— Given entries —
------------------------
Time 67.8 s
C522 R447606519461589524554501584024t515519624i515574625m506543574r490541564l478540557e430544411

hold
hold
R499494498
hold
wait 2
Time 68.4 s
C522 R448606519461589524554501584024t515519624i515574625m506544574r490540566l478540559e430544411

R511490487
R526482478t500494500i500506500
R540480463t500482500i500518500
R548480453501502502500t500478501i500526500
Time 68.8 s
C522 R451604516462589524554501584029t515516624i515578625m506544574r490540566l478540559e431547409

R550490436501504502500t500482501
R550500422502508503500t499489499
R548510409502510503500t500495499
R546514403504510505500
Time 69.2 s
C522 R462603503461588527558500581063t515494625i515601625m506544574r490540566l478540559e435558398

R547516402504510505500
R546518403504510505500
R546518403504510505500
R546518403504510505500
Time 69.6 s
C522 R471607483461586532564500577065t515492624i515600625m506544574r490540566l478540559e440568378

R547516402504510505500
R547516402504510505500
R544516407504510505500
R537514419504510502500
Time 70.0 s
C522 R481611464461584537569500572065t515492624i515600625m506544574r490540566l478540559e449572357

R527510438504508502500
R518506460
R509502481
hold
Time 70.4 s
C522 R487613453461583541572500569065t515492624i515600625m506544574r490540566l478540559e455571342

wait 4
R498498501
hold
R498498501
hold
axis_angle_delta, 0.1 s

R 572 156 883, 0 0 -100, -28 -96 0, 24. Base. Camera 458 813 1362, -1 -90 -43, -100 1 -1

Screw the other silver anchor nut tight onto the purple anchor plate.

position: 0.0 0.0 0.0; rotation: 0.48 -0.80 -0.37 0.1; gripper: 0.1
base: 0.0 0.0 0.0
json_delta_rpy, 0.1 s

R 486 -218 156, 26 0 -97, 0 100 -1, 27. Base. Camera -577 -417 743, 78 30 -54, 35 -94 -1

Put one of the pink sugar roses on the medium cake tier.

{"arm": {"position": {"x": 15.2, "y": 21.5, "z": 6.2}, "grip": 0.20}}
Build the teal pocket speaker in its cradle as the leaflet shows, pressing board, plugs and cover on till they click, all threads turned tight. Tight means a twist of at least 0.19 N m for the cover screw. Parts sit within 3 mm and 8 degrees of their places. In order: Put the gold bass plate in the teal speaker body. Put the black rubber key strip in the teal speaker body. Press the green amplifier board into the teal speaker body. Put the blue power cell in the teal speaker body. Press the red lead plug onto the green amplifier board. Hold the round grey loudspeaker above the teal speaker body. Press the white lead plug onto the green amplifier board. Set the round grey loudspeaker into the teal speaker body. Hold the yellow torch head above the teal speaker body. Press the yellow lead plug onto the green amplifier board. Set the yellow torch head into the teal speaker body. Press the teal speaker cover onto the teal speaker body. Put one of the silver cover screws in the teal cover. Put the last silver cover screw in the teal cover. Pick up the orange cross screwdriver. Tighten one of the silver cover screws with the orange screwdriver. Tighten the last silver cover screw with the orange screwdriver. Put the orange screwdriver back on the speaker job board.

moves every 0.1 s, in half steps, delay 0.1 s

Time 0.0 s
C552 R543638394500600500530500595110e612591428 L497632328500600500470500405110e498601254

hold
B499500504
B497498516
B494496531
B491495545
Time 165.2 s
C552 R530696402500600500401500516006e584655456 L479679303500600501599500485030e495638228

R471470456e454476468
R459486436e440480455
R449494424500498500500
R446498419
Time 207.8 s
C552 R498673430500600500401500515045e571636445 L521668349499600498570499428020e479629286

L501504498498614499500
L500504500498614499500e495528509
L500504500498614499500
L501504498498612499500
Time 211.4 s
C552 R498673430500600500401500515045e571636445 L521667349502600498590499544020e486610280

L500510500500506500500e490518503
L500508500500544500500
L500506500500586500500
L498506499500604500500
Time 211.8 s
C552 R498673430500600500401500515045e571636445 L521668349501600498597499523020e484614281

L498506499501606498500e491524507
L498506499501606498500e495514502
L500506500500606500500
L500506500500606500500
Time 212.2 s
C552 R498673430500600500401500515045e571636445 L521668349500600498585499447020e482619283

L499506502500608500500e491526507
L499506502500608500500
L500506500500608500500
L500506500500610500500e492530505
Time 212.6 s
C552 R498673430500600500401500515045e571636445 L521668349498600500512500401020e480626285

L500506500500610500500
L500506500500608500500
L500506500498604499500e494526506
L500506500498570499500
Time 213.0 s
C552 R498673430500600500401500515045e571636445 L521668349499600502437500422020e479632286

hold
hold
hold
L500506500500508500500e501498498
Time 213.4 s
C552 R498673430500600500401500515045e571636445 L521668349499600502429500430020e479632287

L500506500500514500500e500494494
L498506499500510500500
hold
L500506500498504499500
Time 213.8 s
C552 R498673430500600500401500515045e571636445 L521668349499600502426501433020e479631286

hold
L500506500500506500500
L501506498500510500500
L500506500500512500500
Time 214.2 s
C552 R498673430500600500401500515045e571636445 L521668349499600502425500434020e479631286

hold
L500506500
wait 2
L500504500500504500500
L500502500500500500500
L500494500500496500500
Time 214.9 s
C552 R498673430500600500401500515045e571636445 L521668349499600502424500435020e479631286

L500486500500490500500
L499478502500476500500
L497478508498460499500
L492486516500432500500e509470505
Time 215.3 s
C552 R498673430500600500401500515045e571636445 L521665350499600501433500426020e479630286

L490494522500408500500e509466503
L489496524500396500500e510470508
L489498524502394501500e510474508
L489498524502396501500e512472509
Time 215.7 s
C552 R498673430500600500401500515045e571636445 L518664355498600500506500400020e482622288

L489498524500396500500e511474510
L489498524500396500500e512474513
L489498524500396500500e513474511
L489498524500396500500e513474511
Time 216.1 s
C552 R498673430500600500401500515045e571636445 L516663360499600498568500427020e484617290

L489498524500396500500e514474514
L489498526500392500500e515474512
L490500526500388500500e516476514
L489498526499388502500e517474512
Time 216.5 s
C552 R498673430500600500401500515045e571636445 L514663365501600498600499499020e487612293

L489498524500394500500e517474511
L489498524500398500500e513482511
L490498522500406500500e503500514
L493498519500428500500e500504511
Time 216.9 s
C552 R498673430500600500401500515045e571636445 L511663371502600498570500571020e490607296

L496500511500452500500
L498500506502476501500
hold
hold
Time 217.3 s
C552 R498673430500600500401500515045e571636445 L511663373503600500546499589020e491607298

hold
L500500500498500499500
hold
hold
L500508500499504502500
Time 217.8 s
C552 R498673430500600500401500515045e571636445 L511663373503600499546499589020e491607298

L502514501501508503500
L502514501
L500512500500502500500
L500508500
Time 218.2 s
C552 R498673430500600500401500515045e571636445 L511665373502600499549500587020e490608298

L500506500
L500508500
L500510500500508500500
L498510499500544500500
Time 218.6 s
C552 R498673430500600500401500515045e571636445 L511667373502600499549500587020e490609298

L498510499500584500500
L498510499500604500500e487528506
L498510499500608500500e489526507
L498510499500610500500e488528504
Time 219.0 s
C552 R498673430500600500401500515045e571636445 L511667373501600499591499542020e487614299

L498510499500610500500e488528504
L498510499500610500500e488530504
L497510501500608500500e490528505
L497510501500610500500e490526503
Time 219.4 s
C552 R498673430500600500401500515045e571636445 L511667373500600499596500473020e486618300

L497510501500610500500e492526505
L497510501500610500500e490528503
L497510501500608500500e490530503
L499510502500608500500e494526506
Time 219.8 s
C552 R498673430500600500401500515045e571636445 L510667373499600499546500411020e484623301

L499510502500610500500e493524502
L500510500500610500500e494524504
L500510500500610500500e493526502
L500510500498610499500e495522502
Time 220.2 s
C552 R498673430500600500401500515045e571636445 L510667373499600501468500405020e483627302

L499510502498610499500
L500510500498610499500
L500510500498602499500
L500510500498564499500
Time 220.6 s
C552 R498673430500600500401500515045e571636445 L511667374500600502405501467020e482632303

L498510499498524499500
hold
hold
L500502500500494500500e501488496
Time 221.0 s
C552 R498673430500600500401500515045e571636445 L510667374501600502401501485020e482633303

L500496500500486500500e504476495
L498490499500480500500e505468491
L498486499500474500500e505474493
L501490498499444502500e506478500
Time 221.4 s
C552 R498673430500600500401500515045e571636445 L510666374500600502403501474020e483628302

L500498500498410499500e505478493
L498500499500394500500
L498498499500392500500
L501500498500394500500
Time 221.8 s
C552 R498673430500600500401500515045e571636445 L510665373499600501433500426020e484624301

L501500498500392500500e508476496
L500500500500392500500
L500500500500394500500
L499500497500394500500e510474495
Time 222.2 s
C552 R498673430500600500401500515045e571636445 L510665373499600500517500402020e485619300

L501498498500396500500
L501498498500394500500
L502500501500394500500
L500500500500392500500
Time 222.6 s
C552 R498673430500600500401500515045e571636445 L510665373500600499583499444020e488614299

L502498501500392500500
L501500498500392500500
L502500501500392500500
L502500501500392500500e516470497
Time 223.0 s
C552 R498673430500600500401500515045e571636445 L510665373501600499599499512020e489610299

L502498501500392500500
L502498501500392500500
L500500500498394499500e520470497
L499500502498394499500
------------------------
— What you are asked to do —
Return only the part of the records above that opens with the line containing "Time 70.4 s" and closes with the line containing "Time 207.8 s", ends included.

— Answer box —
Time 70.4 s
C522 R487613453461583541572500569065t515492624i515600625m506544574r490540566l478540559e455571342

wait 4
R498498501
hold
R498498501
hold
axis_angle_delta, 0.1 s

R 572 156 883, 0 0 -100, -28 -96 0, 24. Base. Camera 458 813 1362, -1 -90 -43, -100 1 -1

Screw the other silver anchor nut tight onto the purple anchor plate.

position: 0.0 0.0 0.0; rotation: 0.48 -0.80 -0.37 0.1; gripper: 0.1
base: 0.0 0.0 0.0
json_delta_rpy, 0.1 s

R 486 -218 156, 26 0 -97, 0 100 -1, 27. Base. Camera -577 -417 743, 78 30 -54, 35 -94 -1

Put one of the pink sugar roses on the medium cake tier.

{"arm": {"position": {"x": 15.2, "y": 21.5, "z": 6.2}, "grip": 0.20}}
Build the teal pocket speaker in its cradle as the leaflet shows, pressing board, plugs and cover on till they click, all threads turned tight. Tight means a twist of at least 0.19 N m for the cover screw. Parts sit within 3 mm and 8 degrees of their places. In order: Put the gold bass plate in the teal speaker body. Put the black rubber key strip in the teal speaker body. Press the green amplifier board into the teal speaker body. Put the blue power cell in the teal speaker body. Press the red lead plug onto the green amplifier board. Hold the round grey loudspeaker above the teal speaker body. Press the white lead plug onto the green amplifier board. Set the round grey loudspeaker into the teal speaker body. Hold the yellow torch head above the teal speaker body. Press the yellow lead plug onto the green amplifier board. Set the yellow torch head into the teal speaker body. Press the teal speaker cover onto the teal speaker body. Put one of the silver cover screws in the teal cover. Put the last silver cover screw in the teal cover. Pick up the orange cross screwdriver. Tighten one of the silver cover screws with the orange screwdriver. Tighten the last silver cover screw with the orange screwdriver. Put the orange screwdriver back on the speaker job board.

moves every 0.1 s, in half steps, delay 0.1 s

Time 0.0 s
C552 R543638394500600500530500595110e612591428 L497632328500600500470500405110e498601254

hold
B499500504
B497498516
B494496531
B491495545
Time 165.2 s
C552 R530696402500600500401500516006e584655456 L479679303500600501599500485030e495638228

R471470456e454476468
R459486436e440480455
R449494424500498500500
R446498419
Time 207.8 s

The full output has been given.